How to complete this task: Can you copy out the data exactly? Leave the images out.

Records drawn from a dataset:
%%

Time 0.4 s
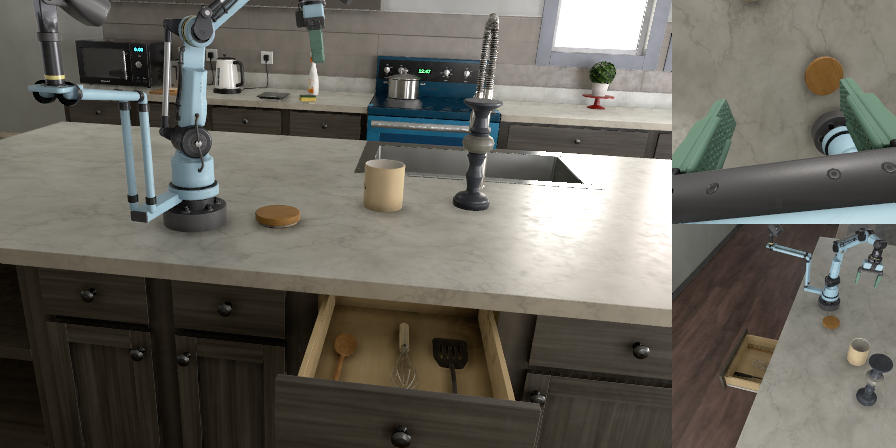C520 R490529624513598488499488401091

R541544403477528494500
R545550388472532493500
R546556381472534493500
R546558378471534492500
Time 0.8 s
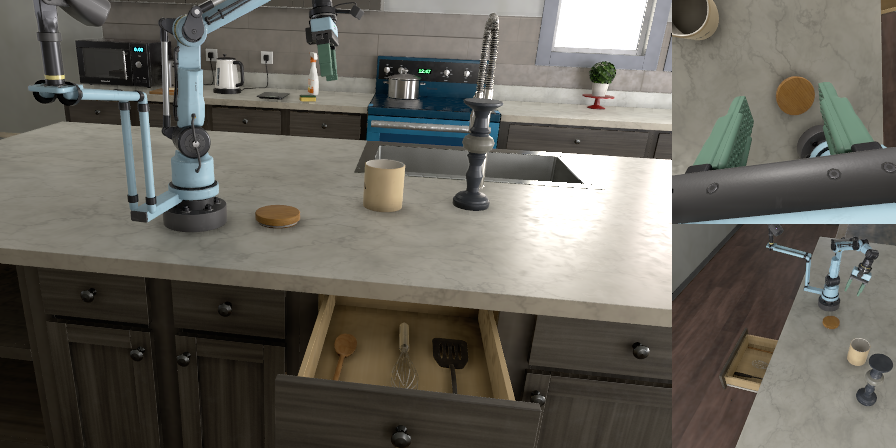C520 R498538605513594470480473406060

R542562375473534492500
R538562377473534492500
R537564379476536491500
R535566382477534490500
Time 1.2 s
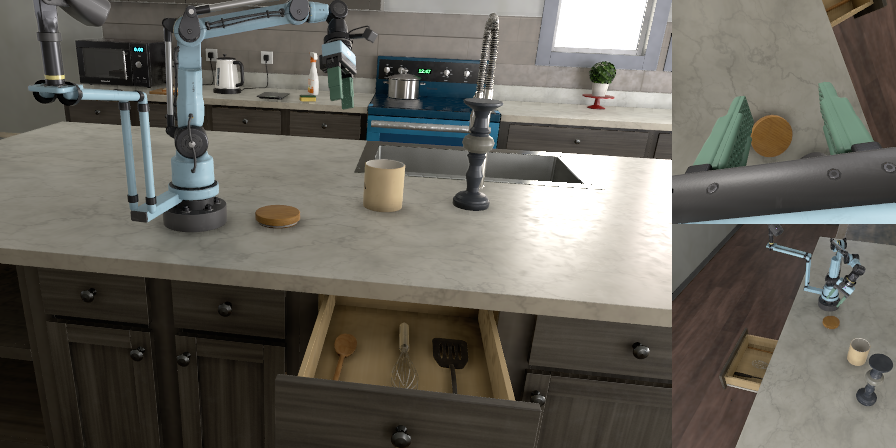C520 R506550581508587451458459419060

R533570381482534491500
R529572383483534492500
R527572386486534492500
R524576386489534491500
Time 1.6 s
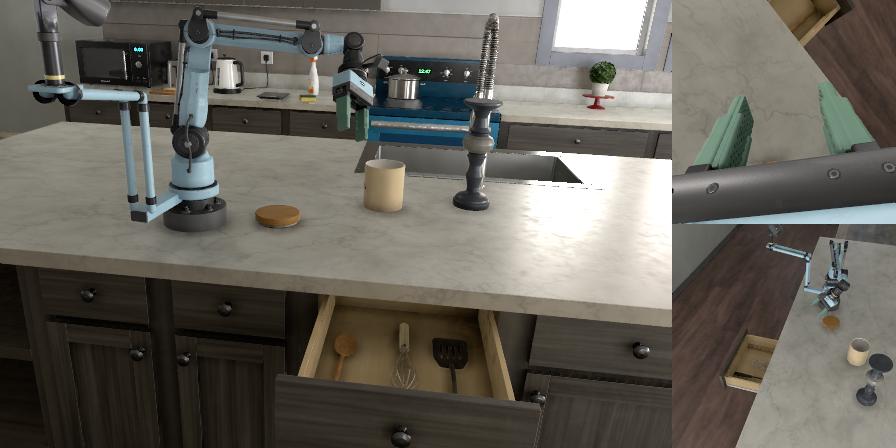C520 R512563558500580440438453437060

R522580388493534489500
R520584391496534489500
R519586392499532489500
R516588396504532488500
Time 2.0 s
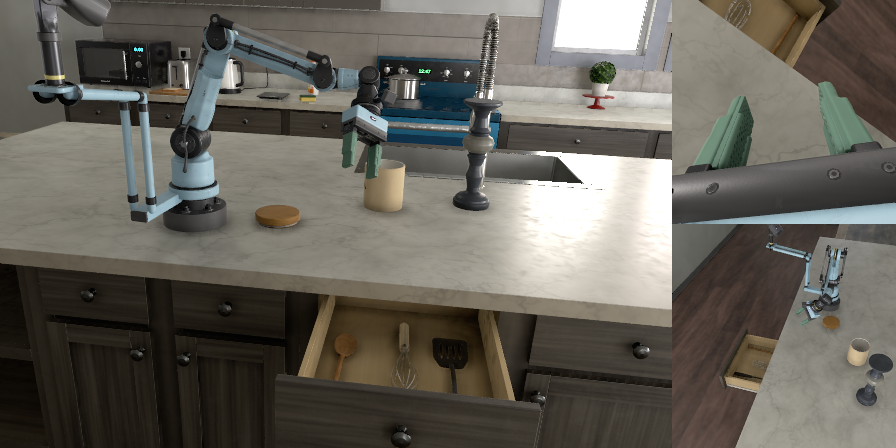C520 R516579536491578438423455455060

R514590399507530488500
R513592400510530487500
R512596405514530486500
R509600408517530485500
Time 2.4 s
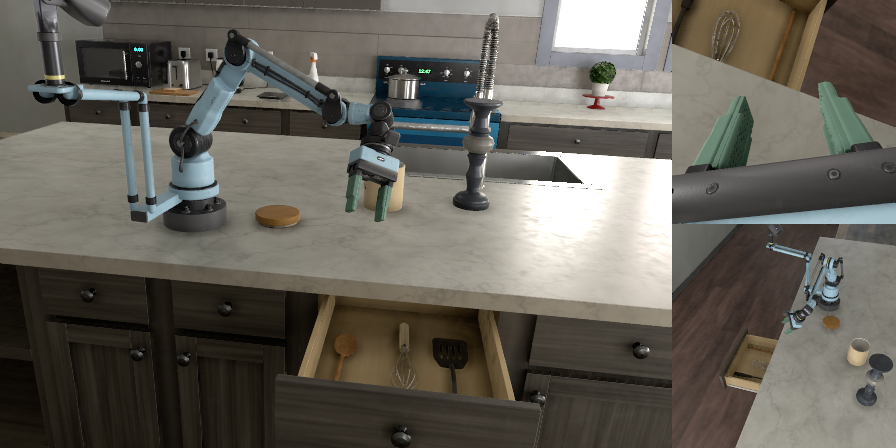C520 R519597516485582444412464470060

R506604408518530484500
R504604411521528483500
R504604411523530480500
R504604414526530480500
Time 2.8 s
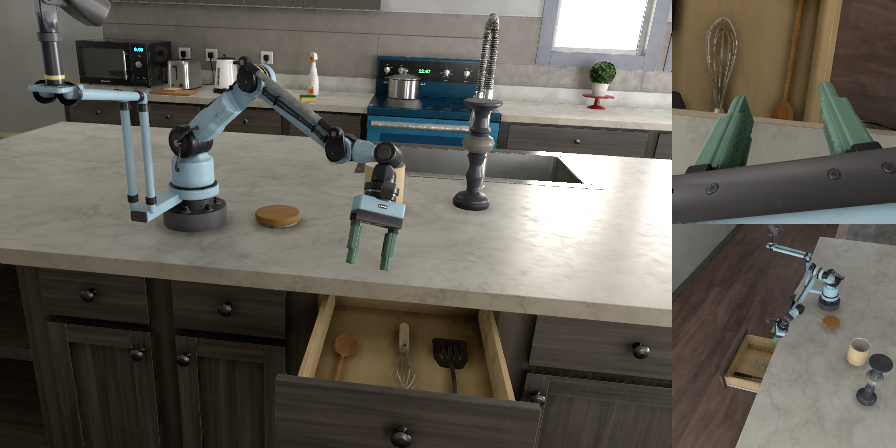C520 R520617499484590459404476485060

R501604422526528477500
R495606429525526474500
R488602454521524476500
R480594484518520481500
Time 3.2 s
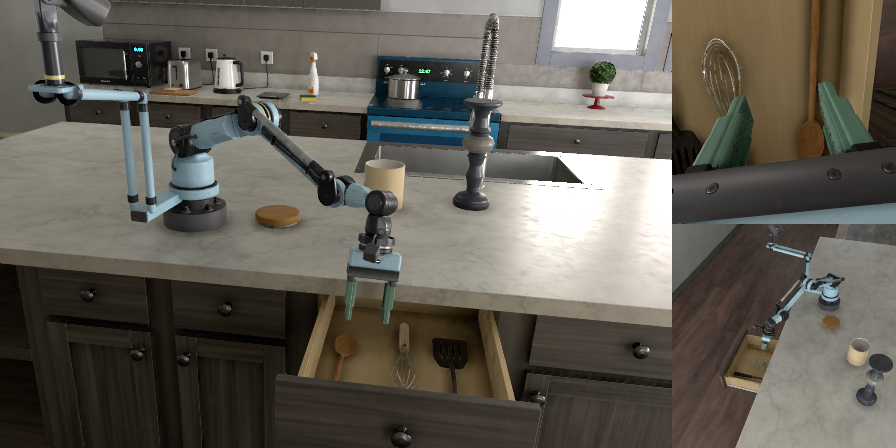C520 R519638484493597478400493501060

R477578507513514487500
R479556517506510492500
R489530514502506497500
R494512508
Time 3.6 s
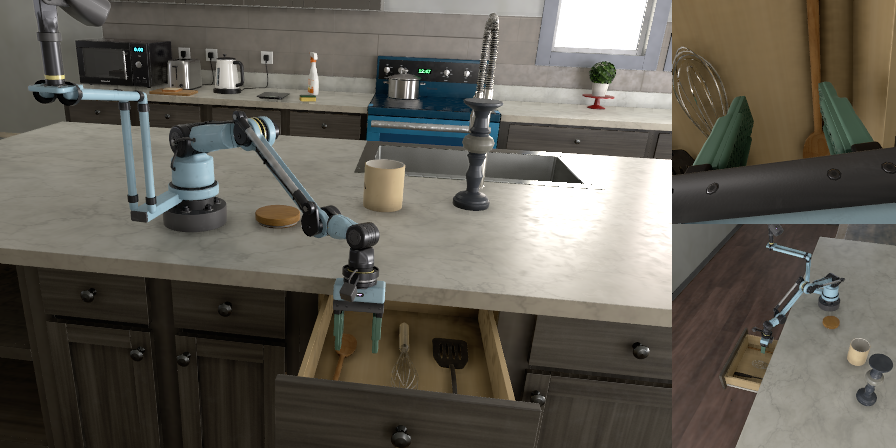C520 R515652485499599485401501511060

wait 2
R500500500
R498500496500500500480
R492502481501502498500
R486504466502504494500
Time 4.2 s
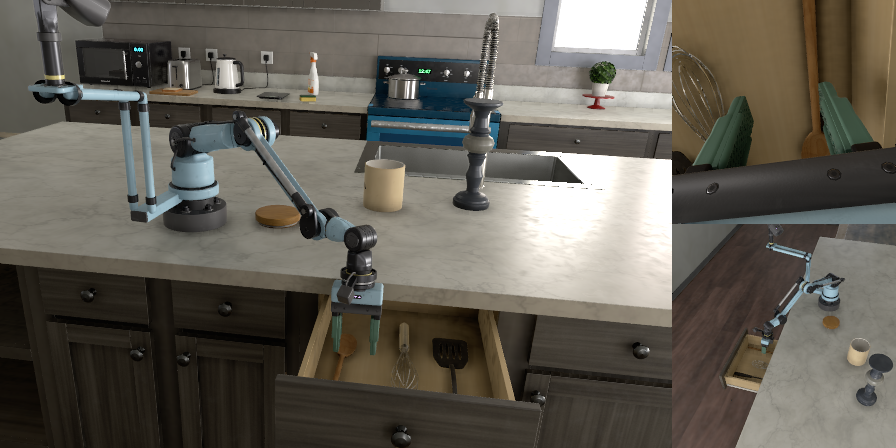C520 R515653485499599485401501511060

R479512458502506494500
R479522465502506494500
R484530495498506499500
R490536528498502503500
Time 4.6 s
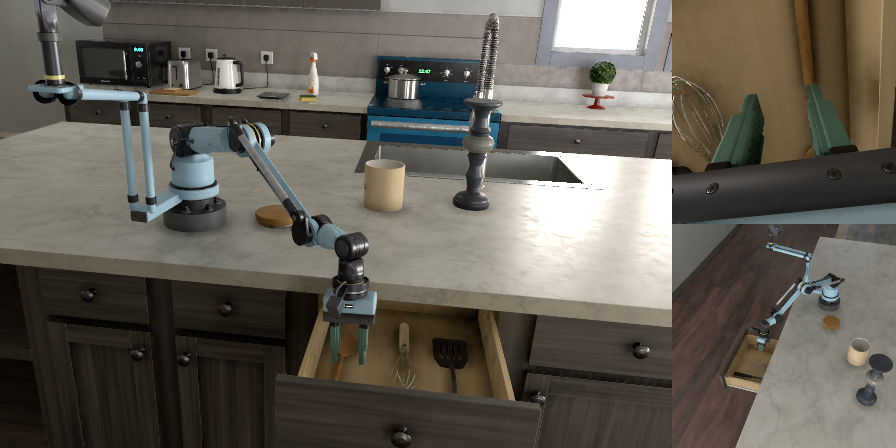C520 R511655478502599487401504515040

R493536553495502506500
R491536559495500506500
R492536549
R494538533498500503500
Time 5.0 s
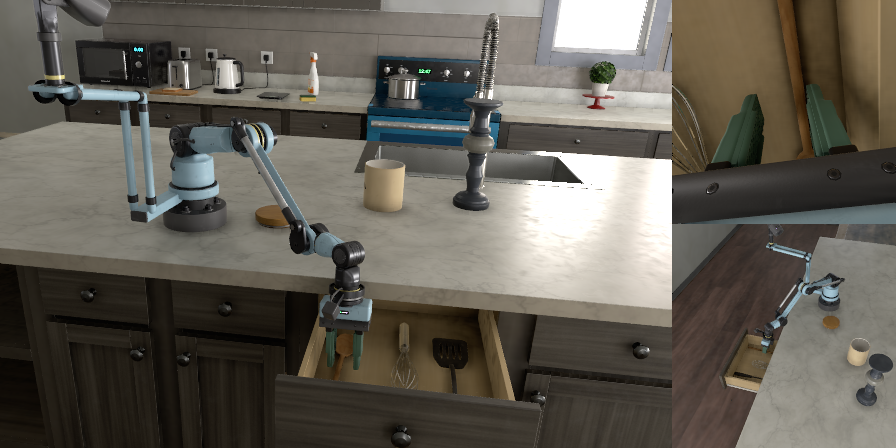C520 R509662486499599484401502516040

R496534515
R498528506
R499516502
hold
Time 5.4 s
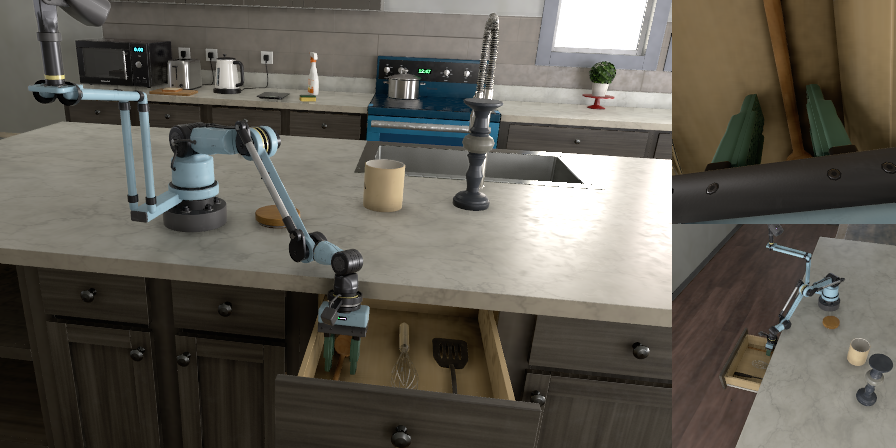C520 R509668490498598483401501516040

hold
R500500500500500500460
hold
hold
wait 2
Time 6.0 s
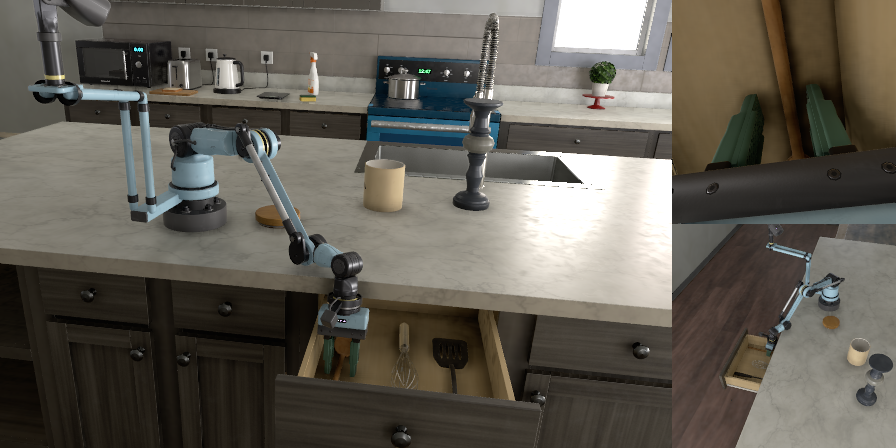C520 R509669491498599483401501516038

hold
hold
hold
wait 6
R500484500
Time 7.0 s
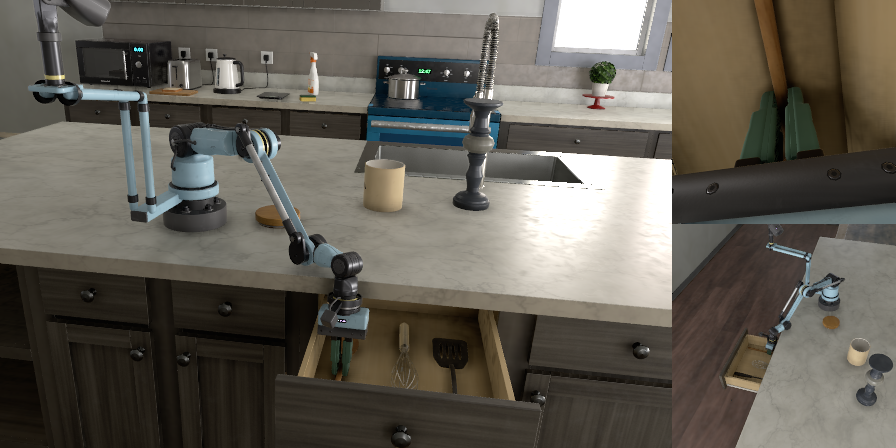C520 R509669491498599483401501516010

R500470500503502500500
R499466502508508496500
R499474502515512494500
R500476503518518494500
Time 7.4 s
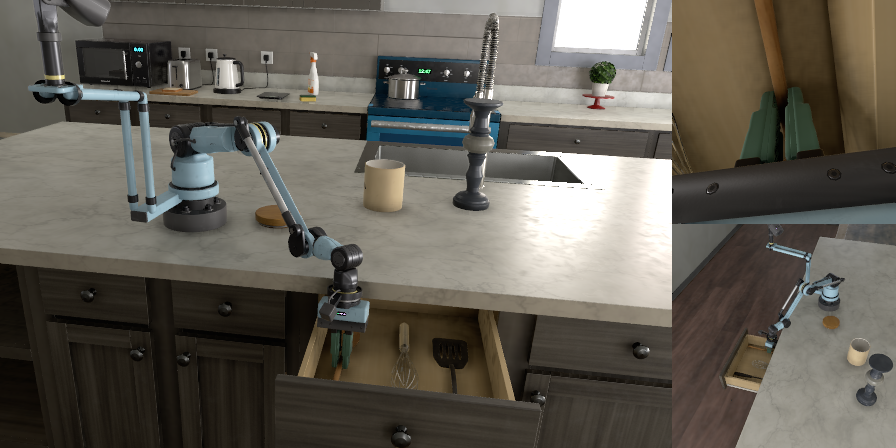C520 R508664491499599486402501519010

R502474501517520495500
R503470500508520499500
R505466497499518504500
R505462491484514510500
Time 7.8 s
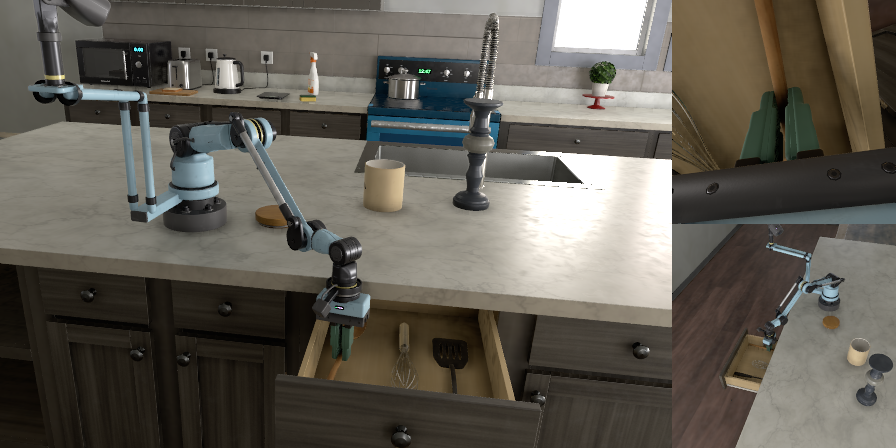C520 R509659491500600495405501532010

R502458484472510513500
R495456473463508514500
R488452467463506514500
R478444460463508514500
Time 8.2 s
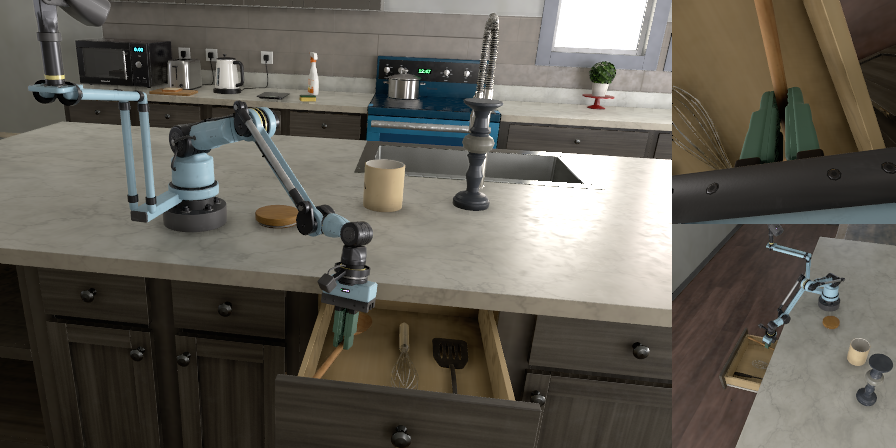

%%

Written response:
Time 0.4 s
C520 R490529624513598488499488401091

R541544403477528494500
R545550388472532493500
R546556381472534493500
R546558378471534492500
Time 0.8 s
C520 R498538605513594470480473406060

R542562375473534492500
R538562377473534492500
R537564379476536491500
R535566382477534490500
Time 1.2 s
C520 R506550581508587451458459419060

R533570381482534491500
R529572383483534492500
R527572386486534492500
R524576386489534491500
Time 1.6 s
C520 R512563558500580440438453437060

R522580388493534489500
R520584391496534489500
R519586392499532489500
R516588396504532488500
Time 2.0 s
C520 R516579536491578438423455455060

R514590399507530488500
R513592400510530487500
R512596405514530486500
R509600408517530485500
Time 2.4 s
C520 R519597516485582444412464470060

R506604408518530484500
R504604411521528483500
R504604411523530480500
R504604414526530480500
Time 2.8 s
C520 R520617499484590459404476485060

R501604422526528477500
R495606429525526474500
R488602454521524476500
R480594484518520481500
Time 3.2 s
C520 R519638484493597478400493501060

R477578507513514487500
R479556517506510492500
R489530514502506497500
R494512508
Time 3.6 s
C520 R515652485499599485401501511060

wait 2
R500500500
R498500496500500500480
R492502481501502498500
R486504466502504494500
Time 4.2 s
C520 R515653485499599485401501511060

R479512458502506494500
R479522465502506494500
R484530495498506499500
R490536528498502503500
Time 4.6 s
C520 R511655478502599487401504515040

R493536553495502506500
R491536559495500506500
R492536549
R494538533498500503500
Time 5.0 s
C520 R509662486499599484401502516040

R496534515
R498528506
R499516502
hold
Time 5.4 s
C520 R509668490498598483401501516040

hold
R500500500500500500460
hold
hold
wait 2
Time 6.0 s
C520 R509669491498599483401501516038

hold
hold
hold
wait 6
R500484500
Time 7.0 s
C520 R509669491498599483401501516010

R500470500503502500500
R499466502508508496500
R499474502515512494500
R500476503518518494500
Time 7.4 s
C520 R508664491499599486402501519010

R502474501517520495500
R503470500508520499500
R505466497499518504500
R505462491484514510500
Time 7.8 s
C520 R509659491500600495405501532010

R502458484472510513500
R495456473463508514500
R488452467463506514500
R478444460463508514500
Time 8.2 s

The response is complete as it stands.